Are there any guidelines I can follow to generate the training/test splits?

There are generally two ways you can split the data into the training and test sets:

  1. Random splits. You can randomly select ligands from the pool of existing data and randomly assign them to the test or training sets. For instance, you can randomly select 10%, 20% and 30% of training data and try to predict the remaining 90%, 80% and 70% of data, respectively. You can even run DeltaDelta several times for each condition. This simple experiment can show how robust is DeltaDelta for your specific dataset and how much data is needed for prediction accuracy convergence.

  2. Temporal splits. If you have date times available for each ligand, by all means we recommend to use them to generate the splits. Temporal splits will allow us to simulate an "online learning" scenario in which experimental data becomes increasingly available to enrich the model and will prevent the model from "look-ahead", meaning that it will not be able to see ligands "from the future" to predict pIC50s from the "the past". In order to do a temporal split, rank your ligands by date order and take increasingly bigger chunks of training data starting from the beginning. You could try with groups of 5 ligands (e.g. 5, 10, 15,...), portions of data (5%, 10%, 15%,...) or following some event-driven scheme (e.g. batches of synthesized ligands).

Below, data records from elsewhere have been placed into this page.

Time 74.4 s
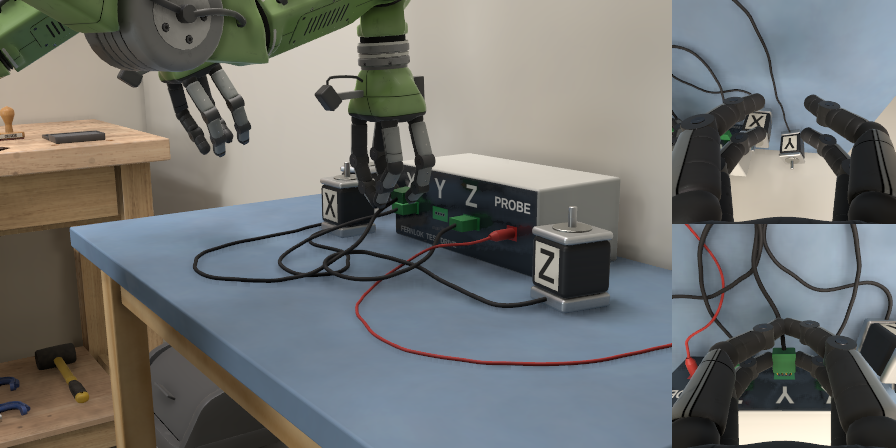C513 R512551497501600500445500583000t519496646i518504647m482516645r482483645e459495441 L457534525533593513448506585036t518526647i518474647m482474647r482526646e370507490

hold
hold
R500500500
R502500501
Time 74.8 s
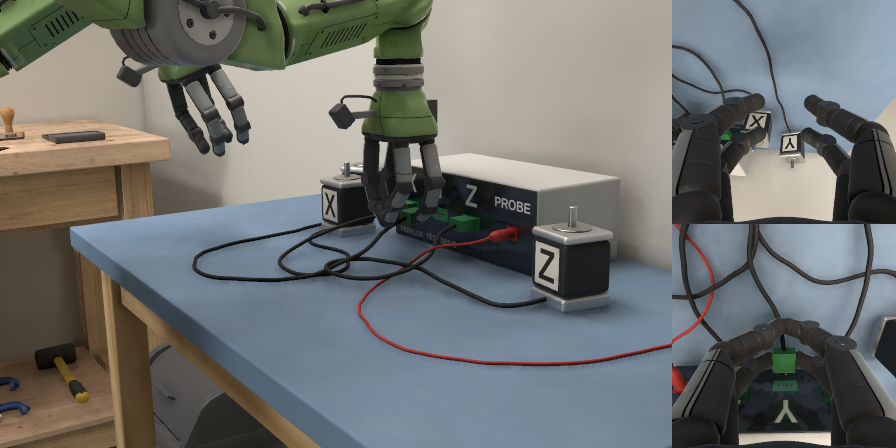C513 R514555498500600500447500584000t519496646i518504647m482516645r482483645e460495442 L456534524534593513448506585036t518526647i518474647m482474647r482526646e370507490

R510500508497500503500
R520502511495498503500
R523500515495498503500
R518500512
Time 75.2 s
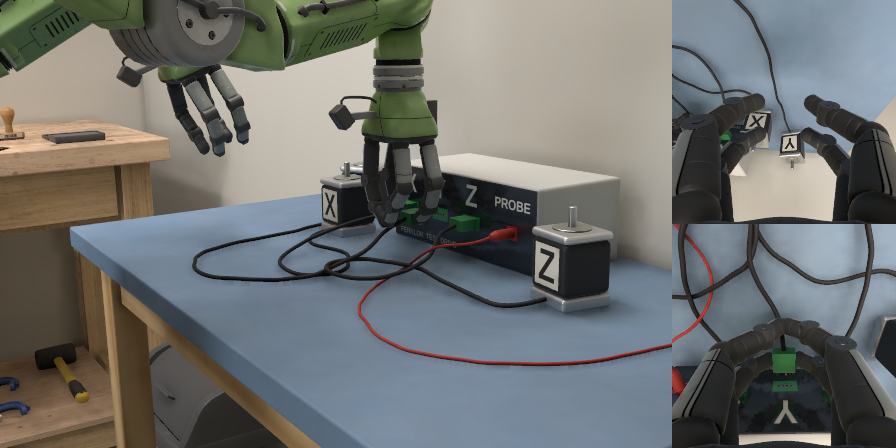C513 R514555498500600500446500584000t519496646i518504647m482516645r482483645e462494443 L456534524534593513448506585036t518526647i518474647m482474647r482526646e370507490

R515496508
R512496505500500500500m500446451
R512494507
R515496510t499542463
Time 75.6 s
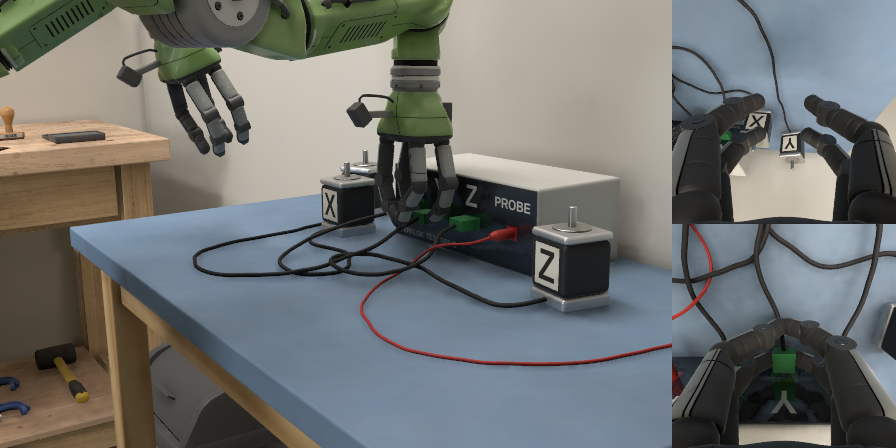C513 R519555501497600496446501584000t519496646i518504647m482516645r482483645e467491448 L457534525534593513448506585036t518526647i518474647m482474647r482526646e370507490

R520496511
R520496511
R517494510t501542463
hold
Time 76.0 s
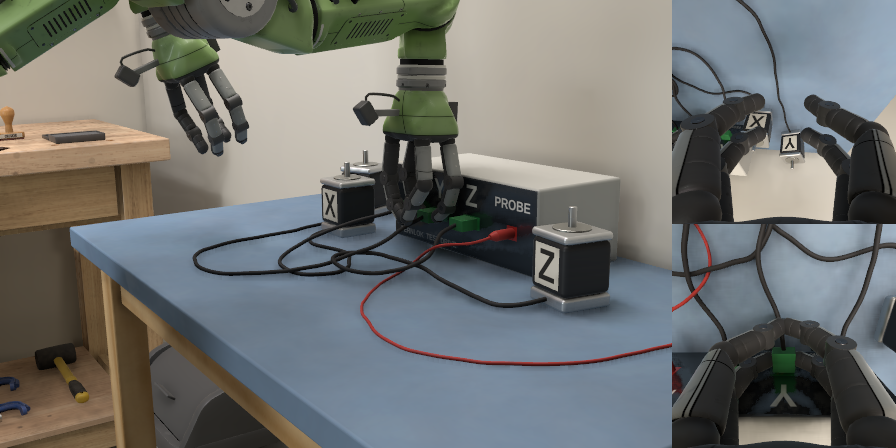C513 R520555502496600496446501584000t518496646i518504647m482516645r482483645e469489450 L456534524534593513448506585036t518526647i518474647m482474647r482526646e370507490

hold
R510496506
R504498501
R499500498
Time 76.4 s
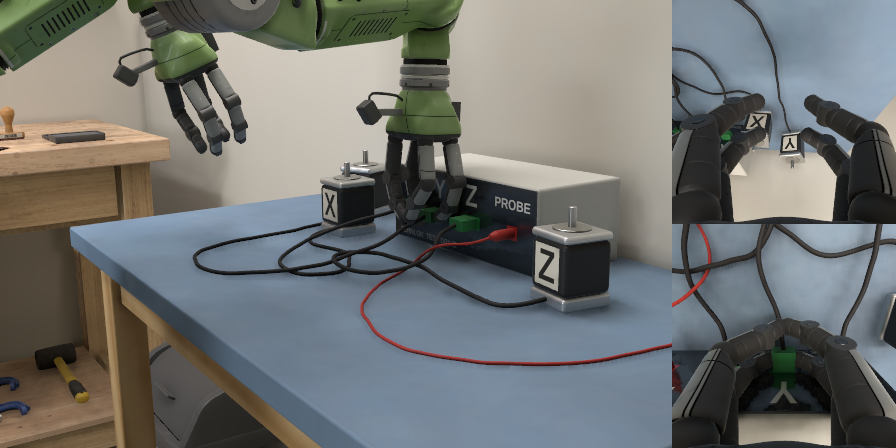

On executing the container I find the following error: "File error: Bad input file..."

This type of error usually takes place when the container cannot access an input file. This usually happens because the current directory has not been mounted correctly.

There are two ways to fix this error:

  1. Place the inputs in any directory inside your home directory, cd to that path and execute the container from there. For instance, if my user is john, I could place my input files and run the container at /home/john/workspace/deltadelta and the folder would be auto-mounted by Singularity.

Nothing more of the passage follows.